On October 19th, the first night of Hunger 4 Revival, Julie said something about someone having a dark heaviness in them and I knew that was for me. I had a heavy but empty dark hole in my chest my entire life and I had tried hard to fill it to make it go away to no avail. Yet I had never voiced this to anyone. I thought it was normal but knew it wasn't right. I went forward and asked for prayer to heal my back. Well... God showed up! The holy spirit came on me in a way I had never experienced, and I was on the floor. For about the next hour and a half. I cried ugly crying ..Spirit led, God was bringing a rapid fire of names to my mind and I truly forgave each of them.. I repented for a lot. It was part peace part battle and yet I still had pain in my back and hips. Several people were praying over me and Someone said to break off self hatred and as I began to think, I don't hate myself..., I couldn't even finish thinking the lie. I forgave myself for many things and then someone asked if there was anyone else I needed to forgive and one word came to my mind... GOD.

I fully surrendered and told Him I didn't care about the why anymore and asked Him to forgive me for my anger at Him and I told Him I forgave Him. Instantly His peace came over me in a wave, I have no idea how long I lay there. But when I got up Julie asked me how I felt and I seriously couldn't think of any words as if I'd forgotten the English language. I finally said FREE... Because That black dark heavy hole in my chest was gone and I was in a beautiful state of awe. She asked me "What about your back?" It was then I realized I wasn't feeling any pain at all! I was healed!!! For the first time in 11 years no pain! I hadn't had oxy since earlier that afternoon, and I haven't since. I have had to stand firm in my faith as the enemy has tried to lie and attack and some pain comes back once in a while. I remind myself I'm healed! And that I may have a little pain but it's nowhere near what I had "while taking all those pills and treatments" and the pain leaves.

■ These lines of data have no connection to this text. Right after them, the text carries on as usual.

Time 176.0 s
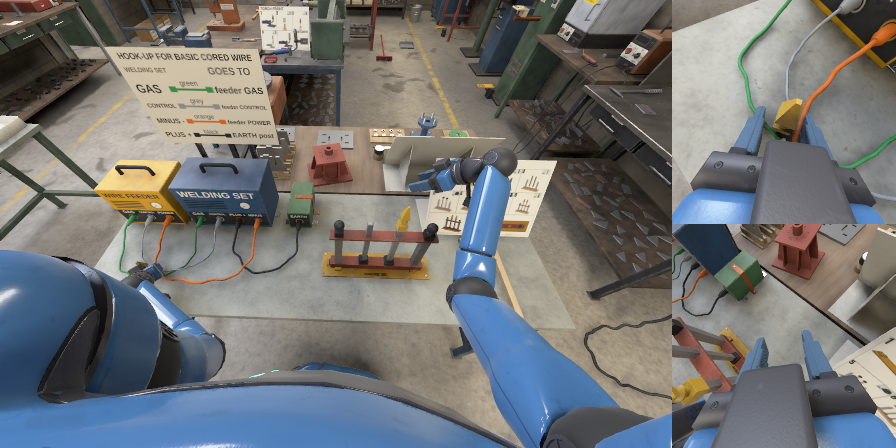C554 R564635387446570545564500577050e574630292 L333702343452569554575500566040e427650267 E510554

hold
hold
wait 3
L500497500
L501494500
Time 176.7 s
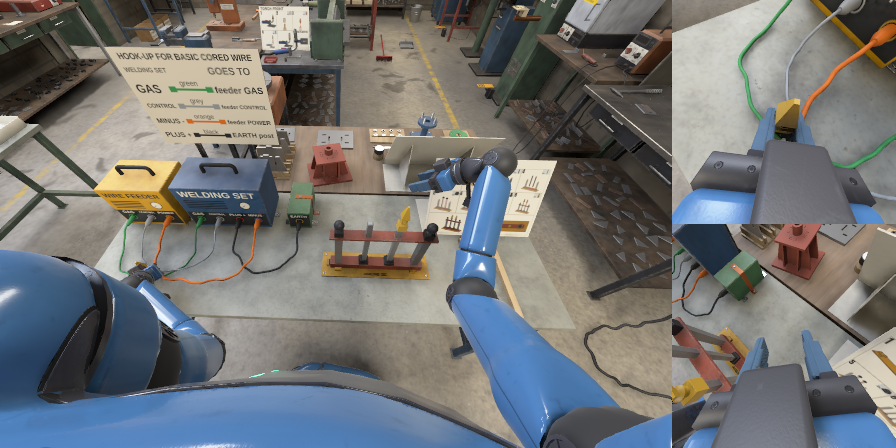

Since that day, I have had several deliverances each time God breaking chains and setting me more free. I have watched in amazement, God heal others as I pray over them. To see God use my trials and pain to help others and build their faith and mine, bringing glory to Jesus is unexplainably beautiful. If you have pain, if you Hunger for change for healing in your heart, in your body, if you are sick and tired of being sick and tired, let the next step you take be toward Jesus He is waiting for you to step out in faith.